Vozes sensatas, dentro do protestantismo tradicional e inclusive do catolicismo, reconhecem que muitas dessas igrejas pentecostais passaram a ser uma das expressões mais dinâmicas do cristianismo latino-americano, produzindo transformações substanciais na forma de viver a fé e de entender a missão da igreja.
Incluímo-nos entre os que acreditam que os evangélicos vivem hoje uma situação cheia de desafios e de oportunidades. Cremos que é preciso evitar cair na tentação do triunfalismo que o rápido crescimento provoca nas hostes da fé, mas também de cair em "leituras precipitadas e simplistas" que somente vêem manipulações e utilizações dos grupos religiosos com fins políticos.

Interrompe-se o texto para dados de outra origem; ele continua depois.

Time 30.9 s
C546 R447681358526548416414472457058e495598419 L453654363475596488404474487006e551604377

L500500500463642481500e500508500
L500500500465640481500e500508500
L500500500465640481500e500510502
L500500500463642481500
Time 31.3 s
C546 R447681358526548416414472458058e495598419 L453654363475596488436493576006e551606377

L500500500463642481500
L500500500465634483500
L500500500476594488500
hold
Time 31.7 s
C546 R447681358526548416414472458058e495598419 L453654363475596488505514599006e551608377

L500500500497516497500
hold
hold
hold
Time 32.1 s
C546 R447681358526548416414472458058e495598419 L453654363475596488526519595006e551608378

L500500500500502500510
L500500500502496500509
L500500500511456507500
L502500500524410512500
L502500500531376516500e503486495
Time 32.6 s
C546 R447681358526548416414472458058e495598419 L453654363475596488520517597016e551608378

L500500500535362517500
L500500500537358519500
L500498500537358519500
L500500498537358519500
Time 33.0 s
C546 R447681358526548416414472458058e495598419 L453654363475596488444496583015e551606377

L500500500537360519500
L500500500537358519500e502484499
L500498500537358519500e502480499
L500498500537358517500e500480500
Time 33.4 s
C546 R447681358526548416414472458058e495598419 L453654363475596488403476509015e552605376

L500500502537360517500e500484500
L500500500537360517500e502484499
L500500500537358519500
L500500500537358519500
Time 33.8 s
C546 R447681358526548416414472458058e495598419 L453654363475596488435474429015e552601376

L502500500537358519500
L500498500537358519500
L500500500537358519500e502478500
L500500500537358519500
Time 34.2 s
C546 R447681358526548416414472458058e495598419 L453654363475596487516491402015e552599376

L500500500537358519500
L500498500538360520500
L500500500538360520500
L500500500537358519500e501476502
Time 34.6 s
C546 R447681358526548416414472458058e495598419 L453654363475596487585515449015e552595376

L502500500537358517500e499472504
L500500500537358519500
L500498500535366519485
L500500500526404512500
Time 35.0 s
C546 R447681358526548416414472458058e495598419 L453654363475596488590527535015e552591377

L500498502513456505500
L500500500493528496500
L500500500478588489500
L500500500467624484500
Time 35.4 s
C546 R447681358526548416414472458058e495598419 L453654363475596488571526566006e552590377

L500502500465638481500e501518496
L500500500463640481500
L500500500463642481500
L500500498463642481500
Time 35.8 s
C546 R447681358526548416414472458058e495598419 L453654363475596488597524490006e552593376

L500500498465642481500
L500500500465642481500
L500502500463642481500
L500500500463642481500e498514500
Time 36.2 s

Os riscos existem e temos que nos manter alertas. Como era previsível, esse rápido crescimento estimulou a incursão de muitos líderes na arena política, animando inclusive setores a constituir partidos e frentes políticas evangélicas.
Essa preocupação social dos evangélicos merece ser ressaltada, principalmente quando provém de setores que habitualmente renunciavam a toda e qualquer participação na vida política. Mas se tal participação é desejável, é preciso perguntar se a formação de partidos evangélicos seria a melhor maneira de organização e de testemunho.
Como bem assinala o teólogo metodista argentino José Míguez Bonino, que foi membro da Assembléia Constituinte em seu país, fundar um partido evangélico suporia que há uma ideologia e uma plataforma evangélicas. Essa pretensão pode ser perigosa, pois indicaria, por um lado, que quem não compartilha essa ideologia não é evangélico, e, por outro lado, obrigaria todo evangélico a compartilhar tal ideologia.
O debate está aberto. Só o tempo nos dirá se os evangélicos estiveram à altura das exigências históricas e contribuíram, através de diferentes canais de organização da sociedade civil, para superar os problemas que afligem a região ou se decidiram aferrar-se a uma "paz" baseada na manutenção das atuais estruturas de dominação.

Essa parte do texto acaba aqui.